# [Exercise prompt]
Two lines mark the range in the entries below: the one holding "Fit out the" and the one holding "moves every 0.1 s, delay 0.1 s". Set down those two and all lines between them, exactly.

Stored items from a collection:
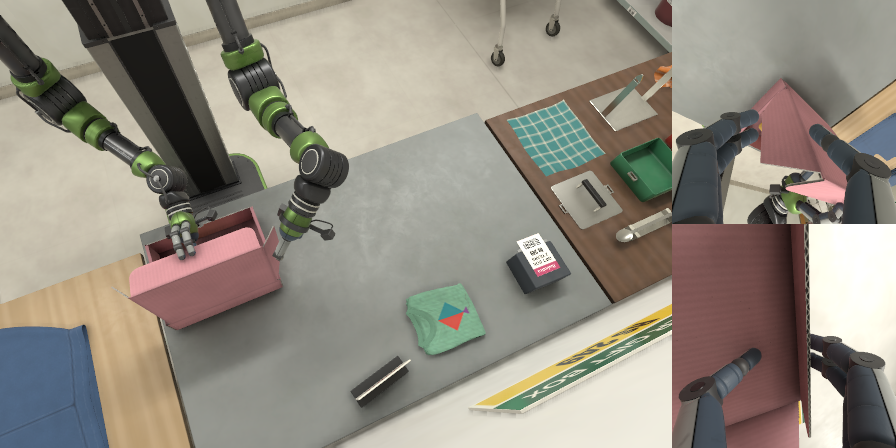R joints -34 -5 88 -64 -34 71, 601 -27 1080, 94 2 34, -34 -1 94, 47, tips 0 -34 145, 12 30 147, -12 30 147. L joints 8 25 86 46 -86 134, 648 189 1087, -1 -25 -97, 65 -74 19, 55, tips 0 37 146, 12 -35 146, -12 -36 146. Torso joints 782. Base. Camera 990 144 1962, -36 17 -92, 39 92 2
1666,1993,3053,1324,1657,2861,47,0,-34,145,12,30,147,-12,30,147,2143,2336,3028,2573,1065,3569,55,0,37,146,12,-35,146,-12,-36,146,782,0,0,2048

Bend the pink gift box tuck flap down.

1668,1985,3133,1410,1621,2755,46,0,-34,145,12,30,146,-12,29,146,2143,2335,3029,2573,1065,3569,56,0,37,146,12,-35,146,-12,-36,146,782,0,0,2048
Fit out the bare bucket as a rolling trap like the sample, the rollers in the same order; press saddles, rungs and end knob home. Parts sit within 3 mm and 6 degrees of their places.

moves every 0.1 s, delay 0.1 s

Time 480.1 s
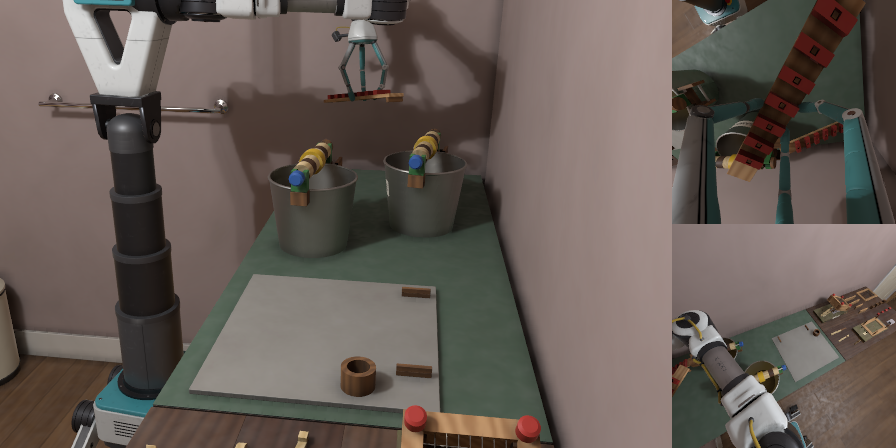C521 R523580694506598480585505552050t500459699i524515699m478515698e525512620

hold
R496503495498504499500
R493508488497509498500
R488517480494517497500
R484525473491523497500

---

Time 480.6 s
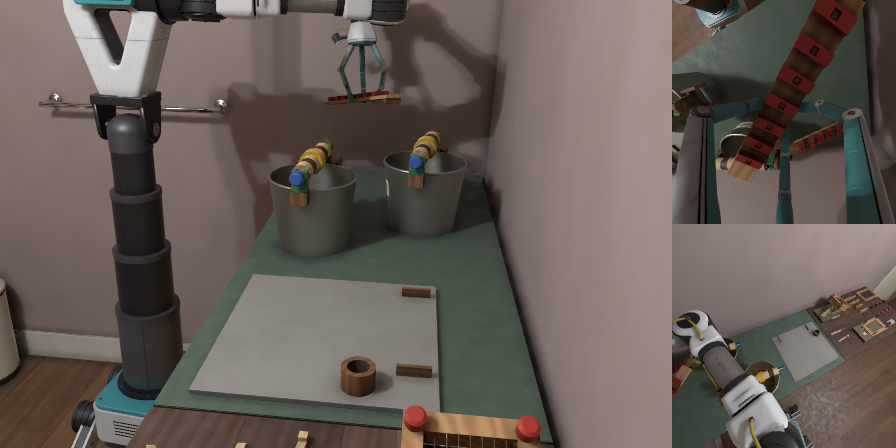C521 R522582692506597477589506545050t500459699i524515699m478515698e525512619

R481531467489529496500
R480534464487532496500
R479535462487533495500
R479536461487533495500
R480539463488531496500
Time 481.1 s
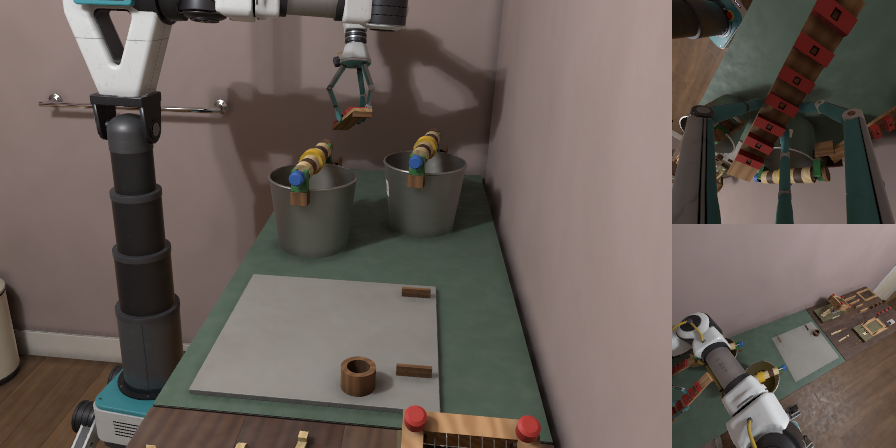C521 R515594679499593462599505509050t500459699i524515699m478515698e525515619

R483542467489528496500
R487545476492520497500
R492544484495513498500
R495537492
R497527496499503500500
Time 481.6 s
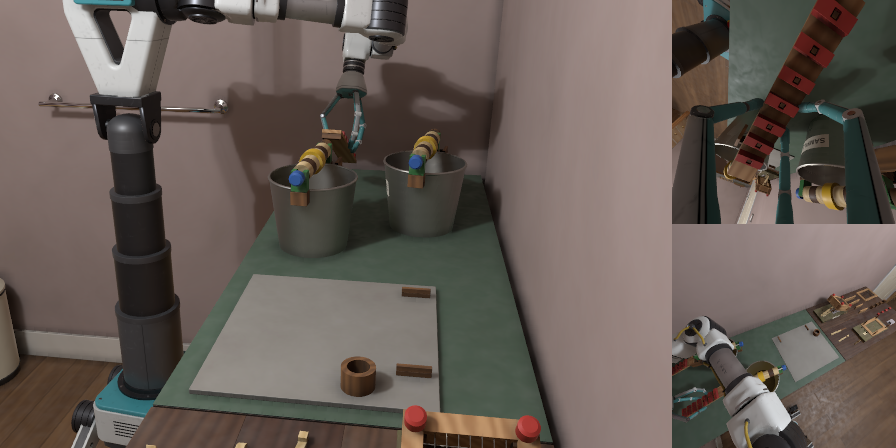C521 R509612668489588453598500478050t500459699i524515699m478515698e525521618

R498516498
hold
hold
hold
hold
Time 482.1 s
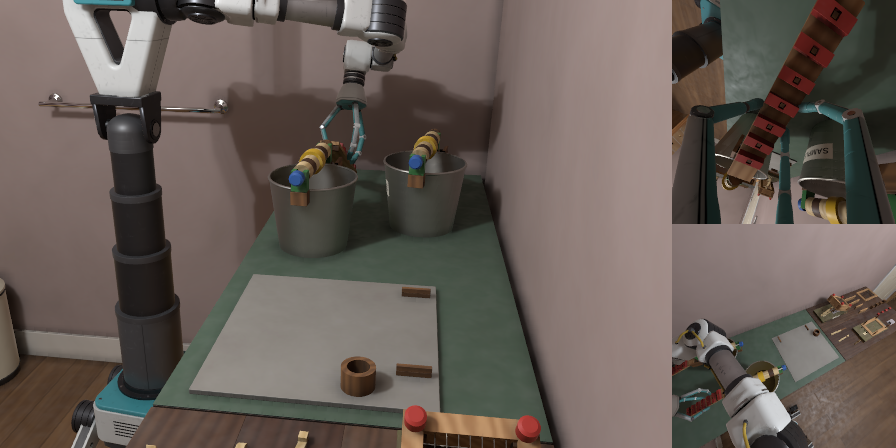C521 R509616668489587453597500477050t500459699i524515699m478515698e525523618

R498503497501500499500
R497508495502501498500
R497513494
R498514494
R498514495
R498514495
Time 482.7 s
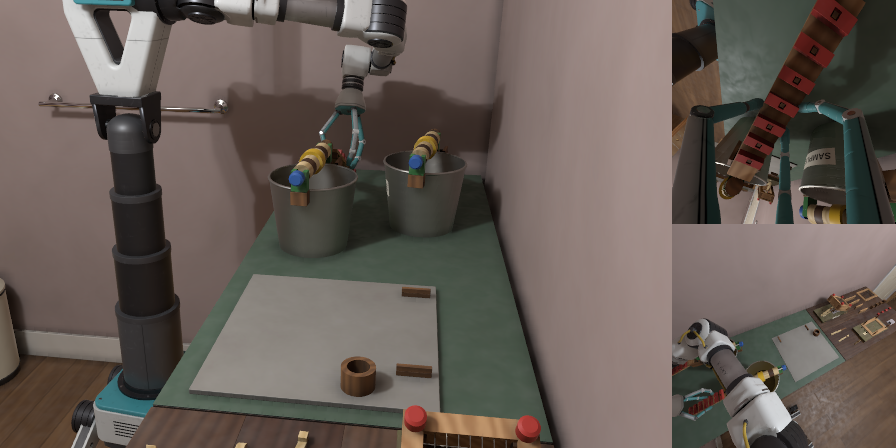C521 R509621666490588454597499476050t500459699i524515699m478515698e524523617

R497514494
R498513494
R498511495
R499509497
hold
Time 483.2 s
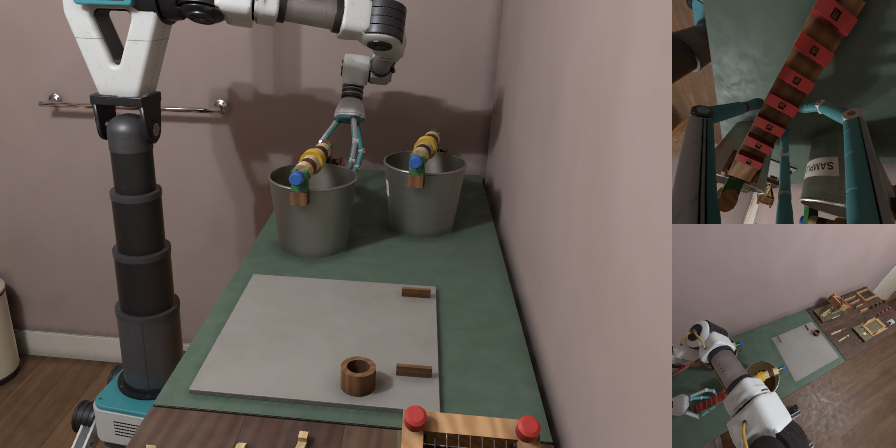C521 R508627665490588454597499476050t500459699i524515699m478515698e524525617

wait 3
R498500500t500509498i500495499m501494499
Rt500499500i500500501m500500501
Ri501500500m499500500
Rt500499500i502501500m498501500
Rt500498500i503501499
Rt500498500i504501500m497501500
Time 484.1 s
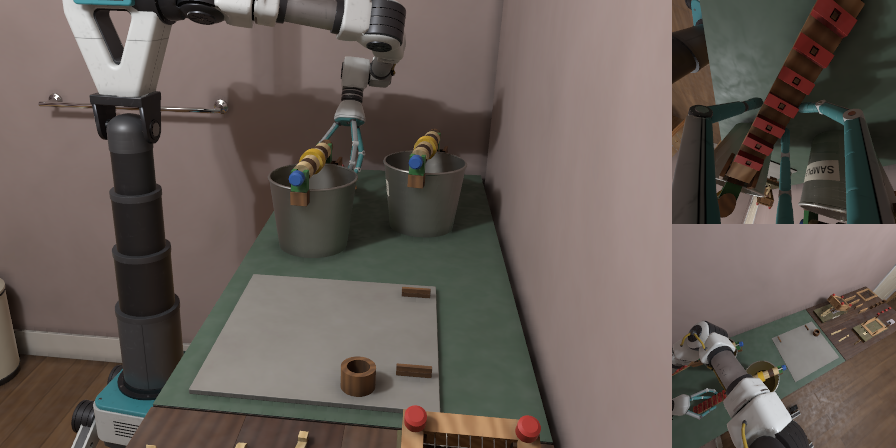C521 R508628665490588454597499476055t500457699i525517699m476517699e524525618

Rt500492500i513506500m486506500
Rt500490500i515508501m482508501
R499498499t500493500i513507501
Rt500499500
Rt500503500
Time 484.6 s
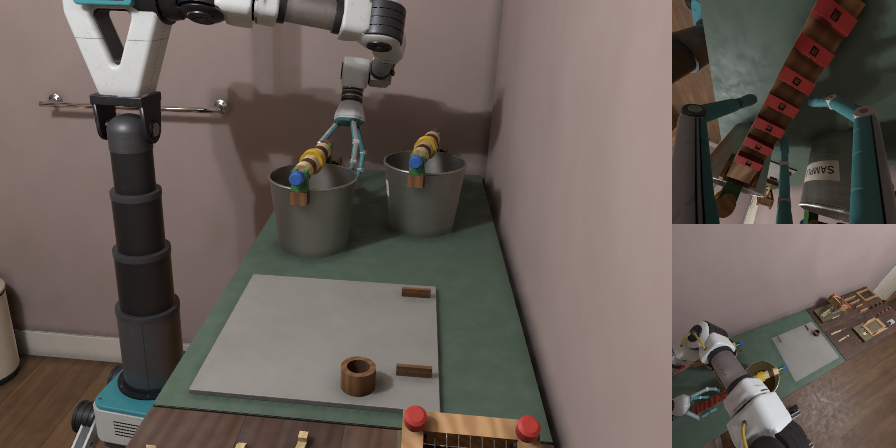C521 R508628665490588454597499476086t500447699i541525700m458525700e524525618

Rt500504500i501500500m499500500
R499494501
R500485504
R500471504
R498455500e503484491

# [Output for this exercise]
Fit out the bare bucket as a rolling trap like the sample, the rollers in the same order; press saddles, rungs and end knob home. Parts sit within 3 mm and 6 degrees of their places.

moves every 0.1 s, delay 0.1 s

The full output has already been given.